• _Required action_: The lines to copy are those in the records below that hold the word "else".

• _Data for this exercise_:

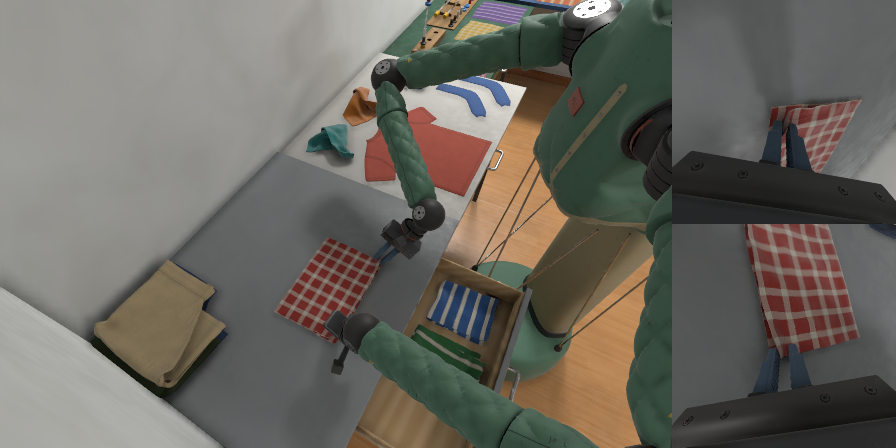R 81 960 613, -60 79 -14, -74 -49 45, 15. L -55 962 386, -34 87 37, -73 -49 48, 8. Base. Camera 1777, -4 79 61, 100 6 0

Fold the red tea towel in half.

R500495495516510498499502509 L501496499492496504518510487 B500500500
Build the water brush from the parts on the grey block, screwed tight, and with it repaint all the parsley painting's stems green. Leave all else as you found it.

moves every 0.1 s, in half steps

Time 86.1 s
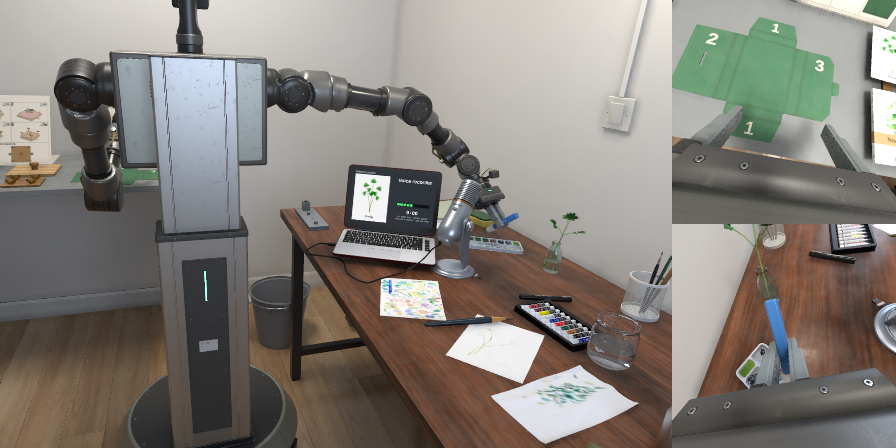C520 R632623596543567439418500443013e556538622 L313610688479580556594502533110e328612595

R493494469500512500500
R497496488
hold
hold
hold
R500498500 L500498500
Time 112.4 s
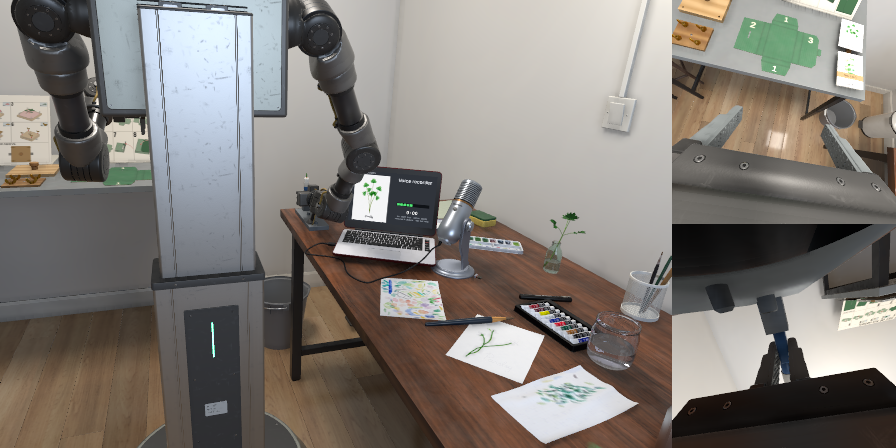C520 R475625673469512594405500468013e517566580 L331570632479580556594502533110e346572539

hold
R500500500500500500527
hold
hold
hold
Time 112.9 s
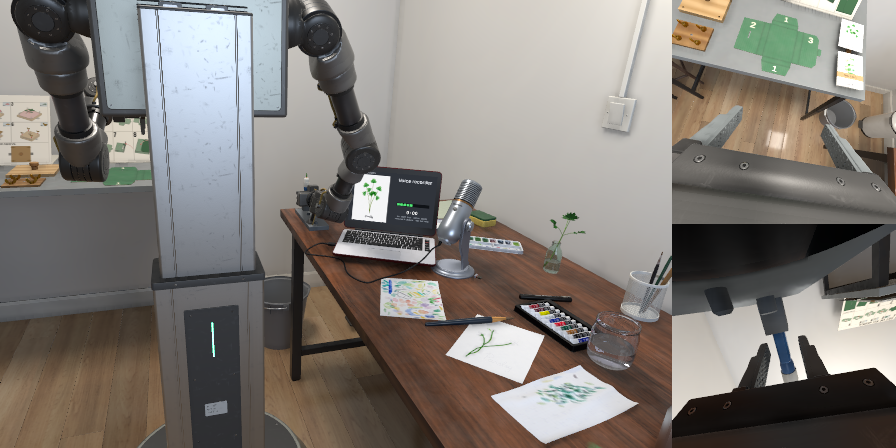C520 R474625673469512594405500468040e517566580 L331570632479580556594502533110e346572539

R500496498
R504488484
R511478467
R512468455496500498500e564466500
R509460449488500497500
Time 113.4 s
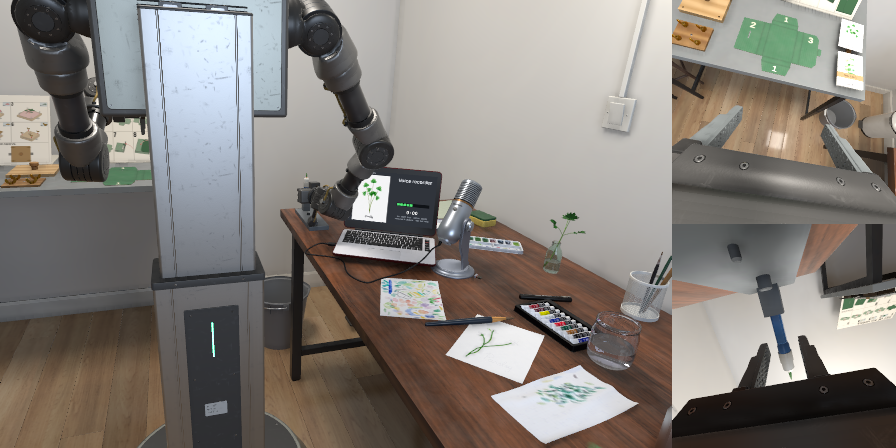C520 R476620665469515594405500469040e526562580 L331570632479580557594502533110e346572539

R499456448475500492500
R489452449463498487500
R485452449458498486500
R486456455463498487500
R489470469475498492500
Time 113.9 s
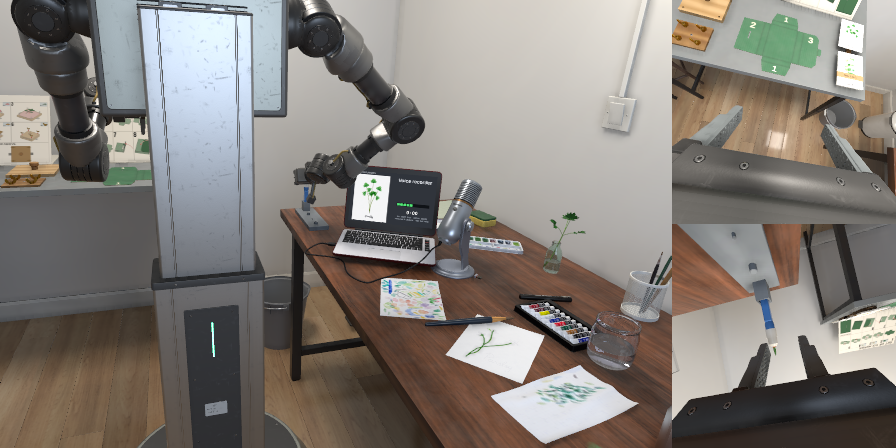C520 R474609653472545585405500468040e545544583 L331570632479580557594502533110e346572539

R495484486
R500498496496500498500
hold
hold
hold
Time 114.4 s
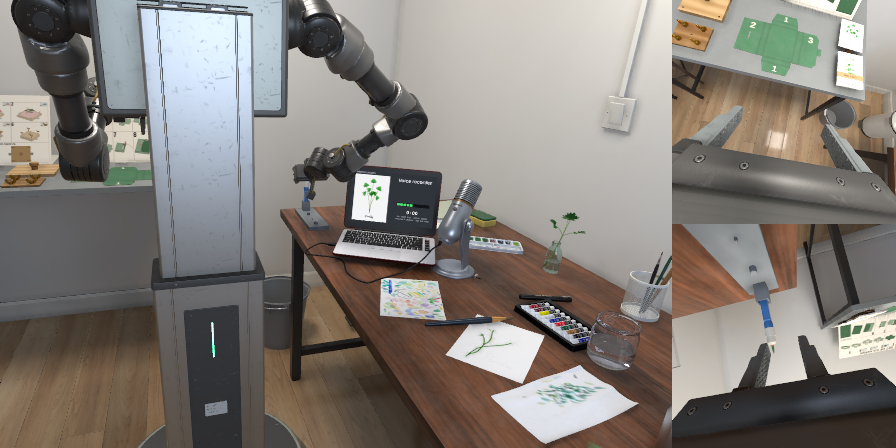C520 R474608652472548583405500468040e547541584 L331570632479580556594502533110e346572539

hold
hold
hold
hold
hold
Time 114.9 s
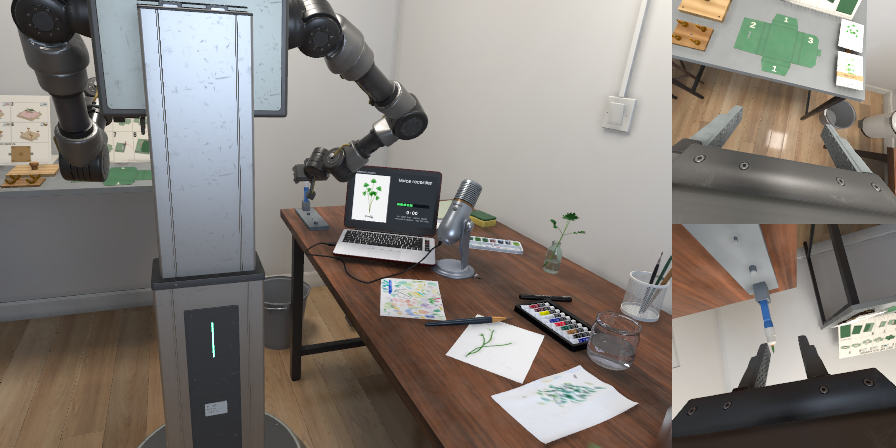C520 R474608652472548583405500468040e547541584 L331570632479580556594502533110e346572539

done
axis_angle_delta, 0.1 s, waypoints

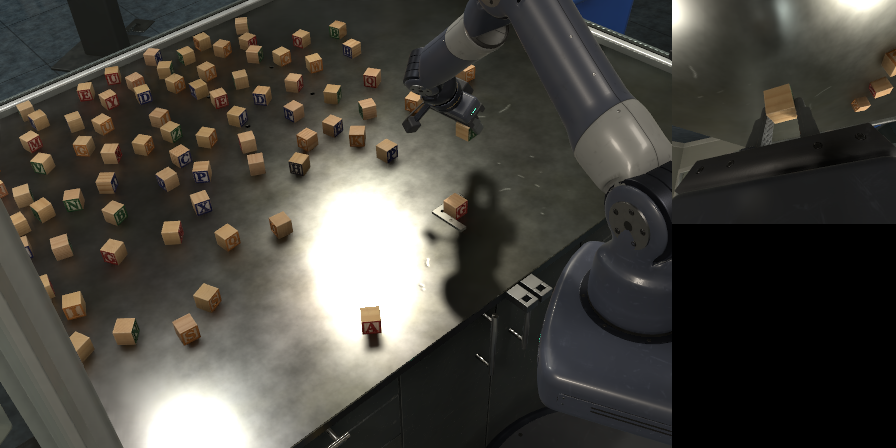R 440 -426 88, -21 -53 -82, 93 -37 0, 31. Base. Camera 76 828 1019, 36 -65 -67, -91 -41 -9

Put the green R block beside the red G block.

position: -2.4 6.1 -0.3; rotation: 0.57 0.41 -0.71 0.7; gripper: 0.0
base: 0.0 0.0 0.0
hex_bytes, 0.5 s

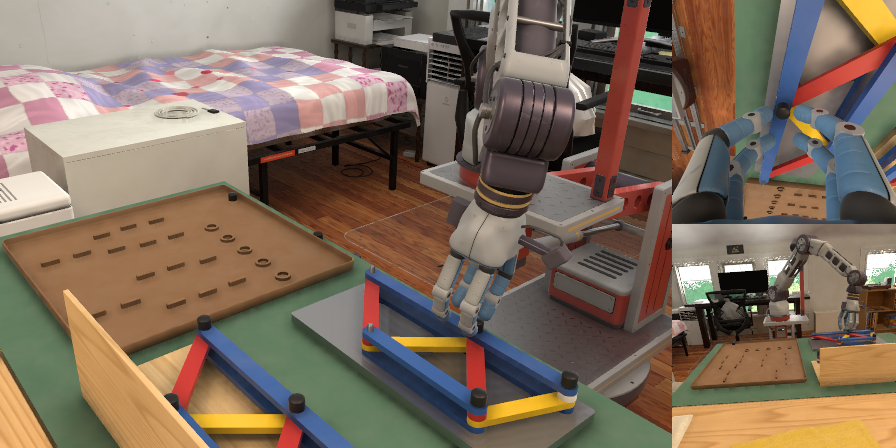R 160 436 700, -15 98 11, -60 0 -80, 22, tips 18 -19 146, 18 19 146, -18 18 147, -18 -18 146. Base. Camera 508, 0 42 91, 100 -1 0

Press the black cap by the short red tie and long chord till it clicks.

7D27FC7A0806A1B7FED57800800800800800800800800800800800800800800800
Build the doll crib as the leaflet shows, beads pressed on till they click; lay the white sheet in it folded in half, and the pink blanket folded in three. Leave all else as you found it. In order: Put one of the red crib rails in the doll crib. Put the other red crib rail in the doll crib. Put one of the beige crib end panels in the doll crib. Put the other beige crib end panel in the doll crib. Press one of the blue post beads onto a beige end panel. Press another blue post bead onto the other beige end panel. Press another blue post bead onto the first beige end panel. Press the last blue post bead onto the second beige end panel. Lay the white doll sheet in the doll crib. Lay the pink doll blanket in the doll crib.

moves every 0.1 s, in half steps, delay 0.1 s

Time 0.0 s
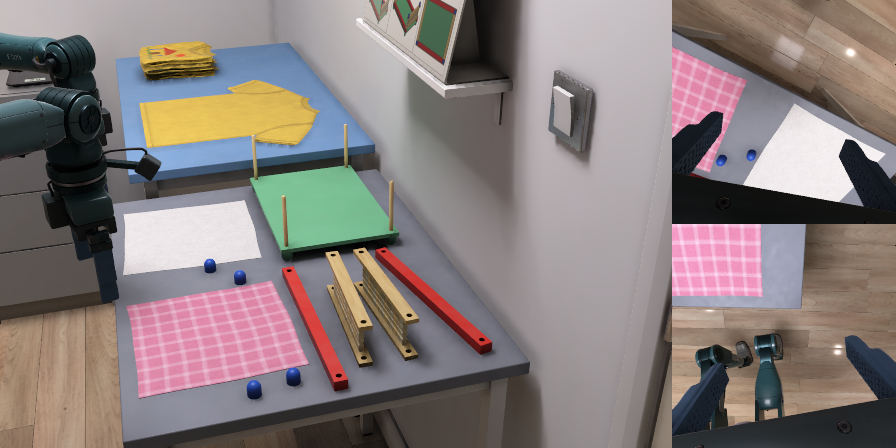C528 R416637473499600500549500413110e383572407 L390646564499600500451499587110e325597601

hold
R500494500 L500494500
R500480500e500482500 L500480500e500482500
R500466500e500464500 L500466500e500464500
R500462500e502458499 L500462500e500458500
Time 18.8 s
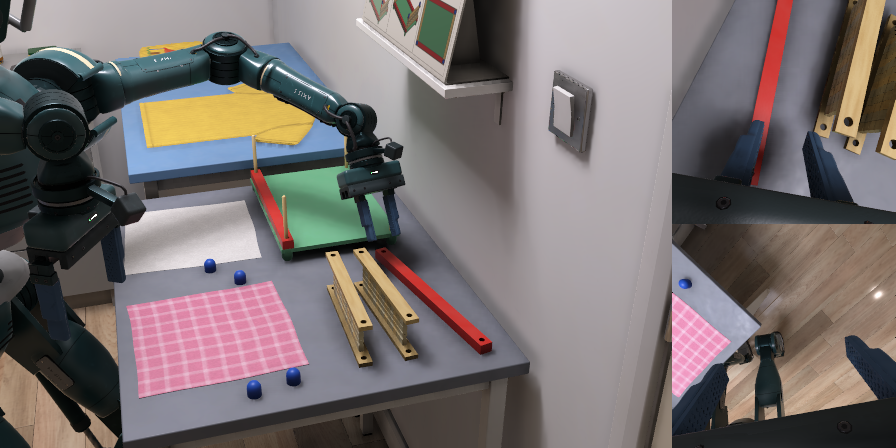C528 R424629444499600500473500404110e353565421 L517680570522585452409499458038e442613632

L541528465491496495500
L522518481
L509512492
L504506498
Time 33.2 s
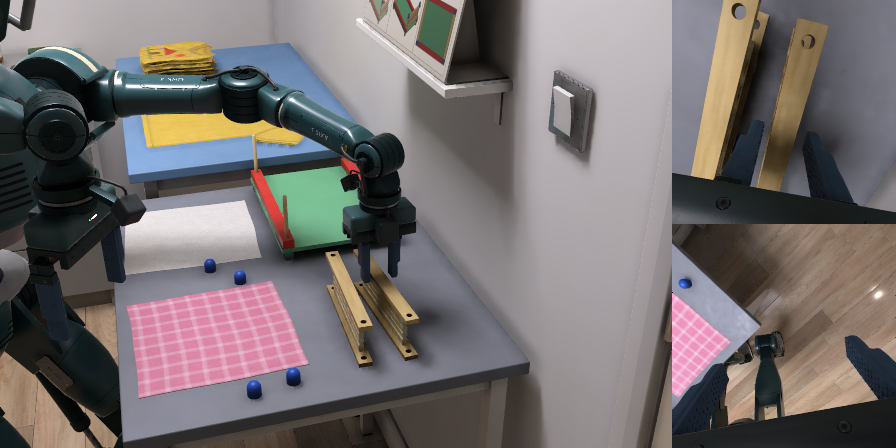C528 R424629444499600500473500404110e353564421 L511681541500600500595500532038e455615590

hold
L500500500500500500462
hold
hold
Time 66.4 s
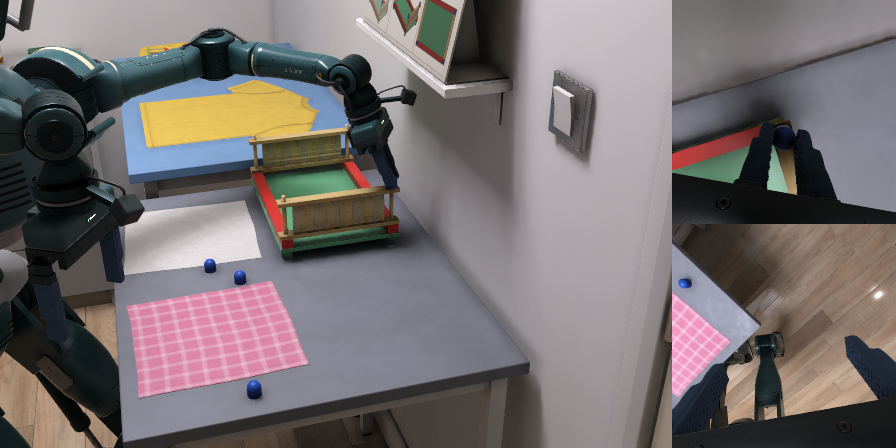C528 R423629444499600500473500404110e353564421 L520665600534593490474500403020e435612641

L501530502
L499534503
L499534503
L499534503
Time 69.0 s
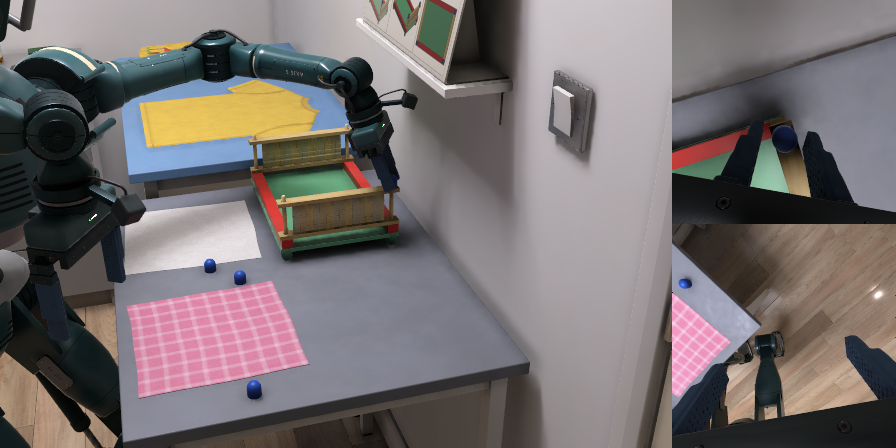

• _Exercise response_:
Build the water brush from the parts on the grey block, screwed tight, and with it repaint all the parsley painting's stems green. Leave all else as you found it.
Build the doll crib as the leaflet shows, beads pressed on till they click; lay the white sheet in it folded in half, and the pink blanket folded in three. Leave all else as you found it. In order: Put one of the red crib rails in the doll crib. Put the other red crib rail in the doll crib. Put one of the beige crib end panels in the doll crib. Put the other beige crib end panel in the doll crib. Press one of the blue post beads onto a beige end panel. Press another blue post bead onto the other beige end panel. Press another blue post bead onto the first beige end panel. Press the last blue post bead onto the second beige end panel. Lay the white doll sheet in the doll crib. Lay the pink doll blanket in the doll crib.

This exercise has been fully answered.